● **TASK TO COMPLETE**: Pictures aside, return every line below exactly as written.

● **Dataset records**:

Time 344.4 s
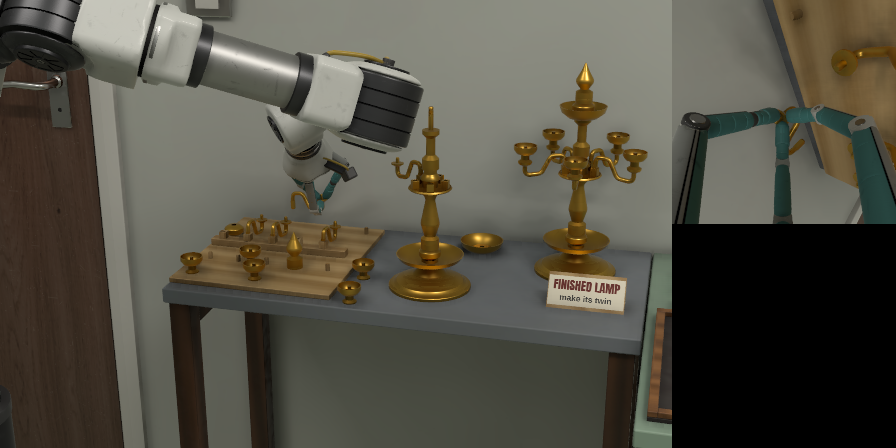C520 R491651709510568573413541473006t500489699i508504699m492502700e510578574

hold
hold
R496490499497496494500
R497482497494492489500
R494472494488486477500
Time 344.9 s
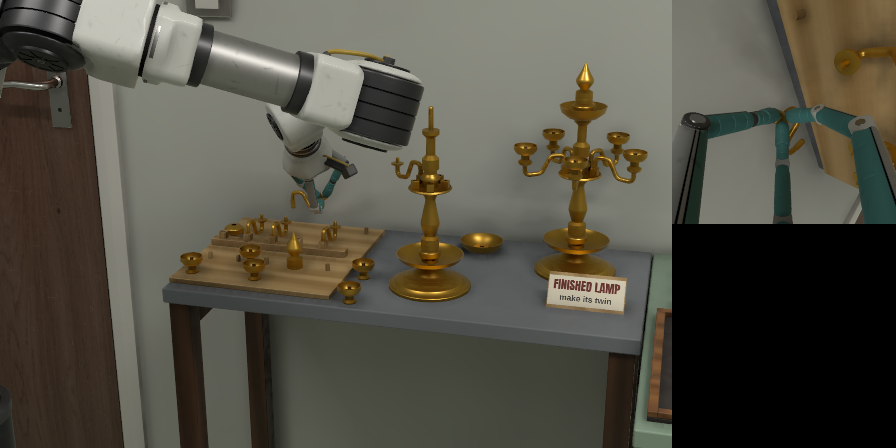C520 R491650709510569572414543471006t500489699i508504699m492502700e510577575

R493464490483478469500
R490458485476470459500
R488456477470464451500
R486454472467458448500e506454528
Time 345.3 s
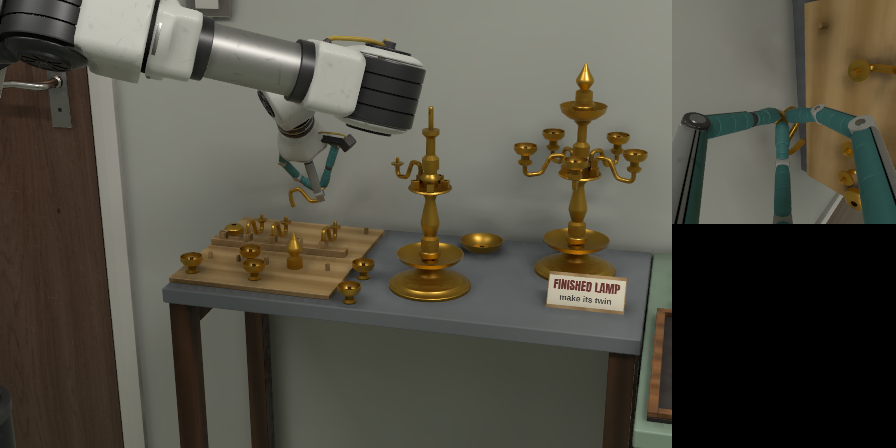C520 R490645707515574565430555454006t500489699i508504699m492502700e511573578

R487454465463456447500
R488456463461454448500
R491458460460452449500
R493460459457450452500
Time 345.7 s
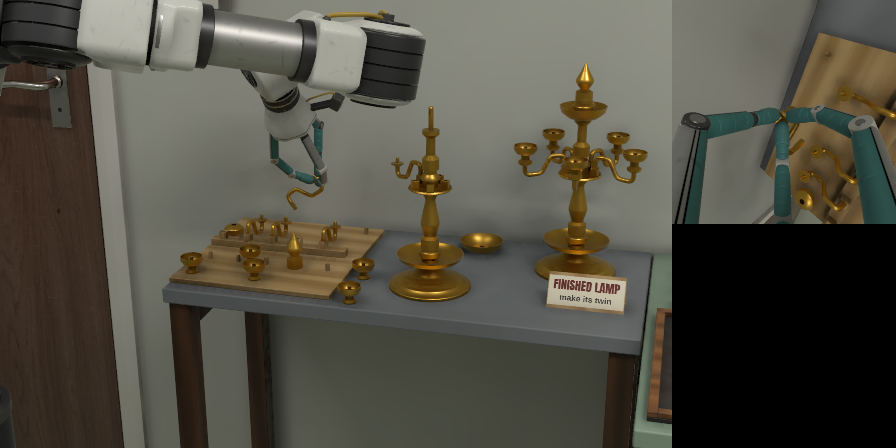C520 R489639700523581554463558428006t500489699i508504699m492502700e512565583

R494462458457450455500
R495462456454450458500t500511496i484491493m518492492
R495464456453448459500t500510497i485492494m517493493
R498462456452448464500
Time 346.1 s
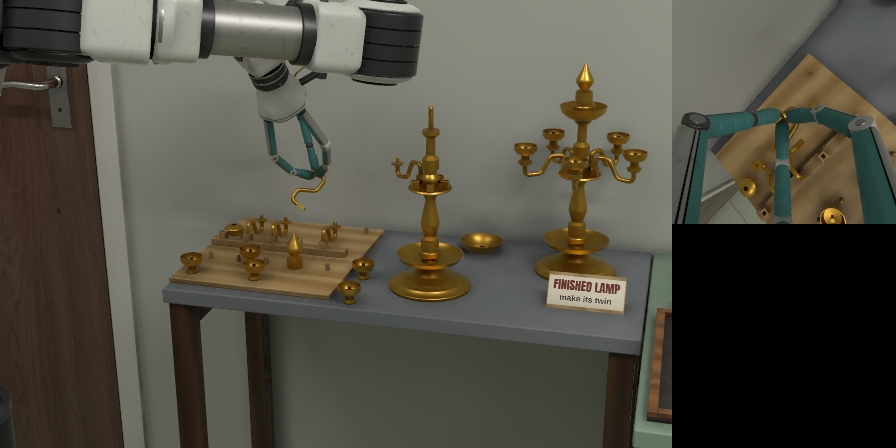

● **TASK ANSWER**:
Time 344.4 s
C520 R491651709510568573413541473006t500489699i508504699m492502700e510578574

hold
hold
R496490499497496494500
R497482497494492489500
R494472494488486477500
Time 344.9 s
C520 R491650709510569572414543471006t500489699i508504699m492502700e510577575

R493464490483478469500
R490458485476470459500
R488456477470464451500
R486454472467458448500e506454528
Time 345.3 s
C520 R490645707515574565430555454006t500489699i508504699m492502700e511573578

R487454465463456447500
R488456463461454448500
R491458460460452449500
R493460459457450452500
Time 345.7 s
C520 R489639700523581554463558428006t500489699i508504699m492502700e512565583

R494462458457450455500
R495462456454450458500t500511496i484491493m518492492
R495464456453448459500t500510497i485492494m517493493
R498462456452448464500
Time 346.1 s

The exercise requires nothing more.